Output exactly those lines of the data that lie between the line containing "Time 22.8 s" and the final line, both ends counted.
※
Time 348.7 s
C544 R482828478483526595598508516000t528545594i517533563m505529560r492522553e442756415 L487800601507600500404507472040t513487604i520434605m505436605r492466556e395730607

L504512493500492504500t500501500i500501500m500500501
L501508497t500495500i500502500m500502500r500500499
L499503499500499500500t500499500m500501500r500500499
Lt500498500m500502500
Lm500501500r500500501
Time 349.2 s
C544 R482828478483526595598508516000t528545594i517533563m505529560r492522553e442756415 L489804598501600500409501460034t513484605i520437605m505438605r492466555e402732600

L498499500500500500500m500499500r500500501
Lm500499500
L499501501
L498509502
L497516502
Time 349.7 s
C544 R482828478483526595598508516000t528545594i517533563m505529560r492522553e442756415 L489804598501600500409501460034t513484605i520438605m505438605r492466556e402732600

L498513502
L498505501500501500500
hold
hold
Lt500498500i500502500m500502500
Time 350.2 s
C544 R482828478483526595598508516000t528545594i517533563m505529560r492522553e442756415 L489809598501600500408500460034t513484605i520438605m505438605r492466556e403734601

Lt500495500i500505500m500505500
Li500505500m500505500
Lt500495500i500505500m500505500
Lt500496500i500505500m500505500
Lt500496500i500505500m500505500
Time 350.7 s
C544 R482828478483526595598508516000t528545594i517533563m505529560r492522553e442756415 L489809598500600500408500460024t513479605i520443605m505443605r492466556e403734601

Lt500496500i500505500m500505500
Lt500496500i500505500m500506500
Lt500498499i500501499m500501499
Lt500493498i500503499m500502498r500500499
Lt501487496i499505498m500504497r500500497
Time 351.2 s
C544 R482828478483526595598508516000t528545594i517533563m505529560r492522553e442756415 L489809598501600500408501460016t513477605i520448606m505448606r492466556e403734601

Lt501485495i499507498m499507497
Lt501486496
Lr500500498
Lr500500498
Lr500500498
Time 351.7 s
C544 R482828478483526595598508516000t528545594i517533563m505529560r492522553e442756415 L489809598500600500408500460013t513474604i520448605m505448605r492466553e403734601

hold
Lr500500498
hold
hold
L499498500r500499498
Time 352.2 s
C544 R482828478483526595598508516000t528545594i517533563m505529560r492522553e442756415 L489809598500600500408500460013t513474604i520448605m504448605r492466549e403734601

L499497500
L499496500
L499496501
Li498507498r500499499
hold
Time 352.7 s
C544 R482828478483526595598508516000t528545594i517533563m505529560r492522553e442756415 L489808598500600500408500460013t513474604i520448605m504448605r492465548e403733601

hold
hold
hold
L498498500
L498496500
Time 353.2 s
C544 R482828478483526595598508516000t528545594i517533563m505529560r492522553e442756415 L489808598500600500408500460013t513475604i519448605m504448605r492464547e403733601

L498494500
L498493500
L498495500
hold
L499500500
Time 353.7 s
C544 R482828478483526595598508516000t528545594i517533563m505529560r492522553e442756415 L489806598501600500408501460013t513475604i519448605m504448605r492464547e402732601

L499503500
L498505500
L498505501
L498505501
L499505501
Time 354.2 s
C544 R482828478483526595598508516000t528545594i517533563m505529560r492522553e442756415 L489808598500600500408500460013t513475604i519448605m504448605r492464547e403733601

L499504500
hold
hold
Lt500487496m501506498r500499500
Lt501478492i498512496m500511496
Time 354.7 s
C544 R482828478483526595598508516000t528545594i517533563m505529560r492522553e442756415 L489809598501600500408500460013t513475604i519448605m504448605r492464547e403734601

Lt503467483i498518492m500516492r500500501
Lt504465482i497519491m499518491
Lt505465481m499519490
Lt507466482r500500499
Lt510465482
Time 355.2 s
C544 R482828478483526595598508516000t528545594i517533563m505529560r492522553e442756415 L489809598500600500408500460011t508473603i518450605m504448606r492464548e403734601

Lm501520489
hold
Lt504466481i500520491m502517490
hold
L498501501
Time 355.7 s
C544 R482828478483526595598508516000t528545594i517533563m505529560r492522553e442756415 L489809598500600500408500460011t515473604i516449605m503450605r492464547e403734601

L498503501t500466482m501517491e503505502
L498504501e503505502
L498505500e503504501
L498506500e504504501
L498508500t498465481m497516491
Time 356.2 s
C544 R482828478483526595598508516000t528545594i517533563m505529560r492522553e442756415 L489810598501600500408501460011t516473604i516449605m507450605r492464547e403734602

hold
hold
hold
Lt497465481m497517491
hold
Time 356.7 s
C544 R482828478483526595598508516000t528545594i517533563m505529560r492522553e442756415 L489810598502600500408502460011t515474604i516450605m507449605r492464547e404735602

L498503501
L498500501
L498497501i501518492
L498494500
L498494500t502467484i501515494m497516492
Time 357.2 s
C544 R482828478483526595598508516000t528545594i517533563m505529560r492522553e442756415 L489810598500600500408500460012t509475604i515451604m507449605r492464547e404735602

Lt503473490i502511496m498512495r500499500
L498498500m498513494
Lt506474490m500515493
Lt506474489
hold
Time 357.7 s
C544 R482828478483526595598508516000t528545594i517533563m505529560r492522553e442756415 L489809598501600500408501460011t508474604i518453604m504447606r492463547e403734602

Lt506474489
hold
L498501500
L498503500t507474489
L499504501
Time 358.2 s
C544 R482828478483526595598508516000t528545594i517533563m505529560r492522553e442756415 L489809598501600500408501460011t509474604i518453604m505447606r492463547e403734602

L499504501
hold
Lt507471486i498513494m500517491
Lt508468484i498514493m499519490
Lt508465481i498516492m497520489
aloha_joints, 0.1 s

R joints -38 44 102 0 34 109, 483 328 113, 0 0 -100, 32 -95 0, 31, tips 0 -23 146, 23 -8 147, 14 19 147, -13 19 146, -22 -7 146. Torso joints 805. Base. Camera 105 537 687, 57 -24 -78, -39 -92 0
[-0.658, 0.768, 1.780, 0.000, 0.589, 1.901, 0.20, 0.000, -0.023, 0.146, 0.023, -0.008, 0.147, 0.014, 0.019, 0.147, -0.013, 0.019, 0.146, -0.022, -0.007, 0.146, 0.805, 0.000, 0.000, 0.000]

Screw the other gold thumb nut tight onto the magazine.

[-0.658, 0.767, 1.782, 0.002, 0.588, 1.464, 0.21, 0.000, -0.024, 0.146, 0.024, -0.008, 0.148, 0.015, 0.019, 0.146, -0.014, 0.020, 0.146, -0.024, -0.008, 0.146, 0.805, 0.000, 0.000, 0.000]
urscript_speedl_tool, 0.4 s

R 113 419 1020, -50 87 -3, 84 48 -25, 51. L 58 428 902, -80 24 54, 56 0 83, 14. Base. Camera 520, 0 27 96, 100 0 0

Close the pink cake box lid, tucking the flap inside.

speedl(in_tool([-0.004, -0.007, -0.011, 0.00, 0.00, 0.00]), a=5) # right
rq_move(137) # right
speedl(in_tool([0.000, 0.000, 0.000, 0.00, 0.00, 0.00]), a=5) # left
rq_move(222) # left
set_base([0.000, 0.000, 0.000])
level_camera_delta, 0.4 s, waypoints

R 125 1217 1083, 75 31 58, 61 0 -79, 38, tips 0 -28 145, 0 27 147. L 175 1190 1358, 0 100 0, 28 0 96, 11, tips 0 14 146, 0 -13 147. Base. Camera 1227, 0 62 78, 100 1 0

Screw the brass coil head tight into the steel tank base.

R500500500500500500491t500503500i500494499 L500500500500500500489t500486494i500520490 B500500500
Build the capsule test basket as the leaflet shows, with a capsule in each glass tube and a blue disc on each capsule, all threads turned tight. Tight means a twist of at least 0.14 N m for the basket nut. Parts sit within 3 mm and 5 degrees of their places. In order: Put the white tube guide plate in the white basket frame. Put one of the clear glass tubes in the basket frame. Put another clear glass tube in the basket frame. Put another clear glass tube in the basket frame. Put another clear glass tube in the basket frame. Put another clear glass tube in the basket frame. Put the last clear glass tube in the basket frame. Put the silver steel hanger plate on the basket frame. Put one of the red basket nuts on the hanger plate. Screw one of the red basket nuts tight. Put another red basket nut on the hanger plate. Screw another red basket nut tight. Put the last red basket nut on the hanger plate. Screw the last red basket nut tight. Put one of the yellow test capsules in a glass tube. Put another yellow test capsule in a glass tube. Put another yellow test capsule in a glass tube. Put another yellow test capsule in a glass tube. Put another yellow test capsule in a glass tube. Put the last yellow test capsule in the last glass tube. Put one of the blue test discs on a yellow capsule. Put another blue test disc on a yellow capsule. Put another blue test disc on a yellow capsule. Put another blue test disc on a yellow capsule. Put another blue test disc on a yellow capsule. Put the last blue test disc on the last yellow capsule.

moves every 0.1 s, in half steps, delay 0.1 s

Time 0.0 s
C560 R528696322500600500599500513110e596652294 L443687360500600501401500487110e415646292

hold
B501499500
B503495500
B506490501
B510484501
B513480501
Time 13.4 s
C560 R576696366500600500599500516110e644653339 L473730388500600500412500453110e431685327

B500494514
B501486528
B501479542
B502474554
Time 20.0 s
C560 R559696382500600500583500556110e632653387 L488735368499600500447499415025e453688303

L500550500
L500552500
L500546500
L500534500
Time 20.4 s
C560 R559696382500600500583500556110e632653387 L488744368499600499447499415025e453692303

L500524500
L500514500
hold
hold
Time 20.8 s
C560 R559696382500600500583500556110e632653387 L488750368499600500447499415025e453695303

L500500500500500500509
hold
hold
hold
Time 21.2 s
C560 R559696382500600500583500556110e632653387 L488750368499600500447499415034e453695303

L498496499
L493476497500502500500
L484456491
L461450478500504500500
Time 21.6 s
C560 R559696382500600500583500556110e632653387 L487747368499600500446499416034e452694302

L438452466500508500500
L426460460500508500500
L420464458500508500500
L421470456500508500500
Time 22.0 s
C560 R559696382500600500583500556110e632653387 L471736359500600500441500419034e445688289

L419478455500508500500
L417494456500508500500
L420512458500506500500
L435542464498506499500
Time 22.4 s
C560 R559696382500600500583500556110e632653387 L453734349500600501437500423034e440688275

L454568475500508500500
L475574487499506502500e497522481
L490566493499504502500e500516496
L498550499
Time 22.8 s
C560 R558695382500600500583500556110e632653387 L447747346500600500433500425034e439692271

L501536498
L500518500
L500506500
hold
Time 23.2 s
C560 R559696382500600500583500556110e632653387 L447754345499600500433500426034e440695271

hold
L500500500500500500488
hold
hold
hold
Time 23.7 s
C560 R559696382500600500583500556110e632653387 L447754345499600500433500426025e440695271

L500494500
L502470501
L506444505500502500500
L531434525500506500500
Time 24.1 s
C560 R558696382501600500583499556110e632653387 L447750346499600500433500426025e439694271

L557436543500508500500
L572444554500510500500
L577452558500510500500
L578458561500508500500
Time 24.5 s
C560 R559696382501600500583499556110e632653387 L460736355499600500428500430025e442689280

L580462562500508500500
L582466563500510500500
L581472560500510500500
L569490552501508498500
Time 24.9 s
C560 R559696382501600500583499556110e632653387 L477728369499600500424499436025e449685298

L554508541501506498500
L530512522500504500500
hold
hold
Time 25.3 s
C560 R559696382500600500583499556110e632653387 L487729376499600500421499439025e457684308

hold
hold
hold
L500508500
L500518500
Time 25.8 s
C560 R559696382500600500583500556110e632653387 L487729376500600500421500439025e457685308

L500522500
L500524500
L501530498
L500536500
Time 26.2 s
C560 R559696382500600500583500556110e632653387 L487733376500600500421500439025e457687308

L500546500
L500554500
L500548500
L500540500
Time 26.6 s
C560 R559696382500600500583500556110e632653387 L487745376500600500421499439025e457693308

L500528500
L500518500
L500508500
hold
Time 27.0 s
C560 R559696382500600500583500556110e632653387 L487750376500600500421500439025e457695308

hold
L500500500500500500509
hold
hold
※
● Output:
Time 22.8 s
C560 R558695382500600500583500556110e632653387 L447747346500600500433500425034e439692271

L501536498
L500518500
L500506500
hold
Time 23.2 s
C560 R559696382500600500583500556110e632653387 L447754345499600500433500426034e440695271

hold
L500500500500500500488
hold
hold
hold
Time 23.7 s
C560 R559696382500600500583500556110e632653387 L447754345499600500433500426025e440695271

L500494500
L502470501
L506444505500502500500
L531434525500506500500
Time 24.1 s
C560 R558696382501600500583499556110e632653387 L447750346499600500433500426025e439694271

L557436543500508500500
L572444554500510500500
L577452558500510500500
L578458561500508500500
Time 24.5 s
C560 R559696382501600500583499556110e632653387 L460736355499600500428500430025e442689280

L580462562500508500500
L582466563500510500500
L581472560500510500500
L569490552501508498500
Time 24.9 s
C560 R559696382501600500583499556110e632653387 L477728369499600500424499436025e449685298

L554508541501506498500
L530512522500504500500
hold
hold
Time 25.3 s
C560 R559696382500600500583499556110e632653387 L487729376499600500421499439025e457684308

hold
hold
hold
L500508500
L500518500
Time 25.8 s
C560 R559696382500600500583500556110e632653387 L487729376500600500421500439025e457685308

L500522500
L500524500
L501530498
L500536500
Time 26.2 s
C560 R559696382500600500583500556110e632653387 L487733376500600500421500439025e457687308

L500546500
L500554500
L500548500
L500540500
Time 26.6 s
C560 R559696382500600500583500556110e632653387 L487745376500600500421499439025e457693308

L500528500
L500518500
L500508500
hold
Time 27.0 s
C560 R559696382500600500583500556110e632653387 L487750376500600500421500439025e457695308

hold
L500500500500500500509
hold
hold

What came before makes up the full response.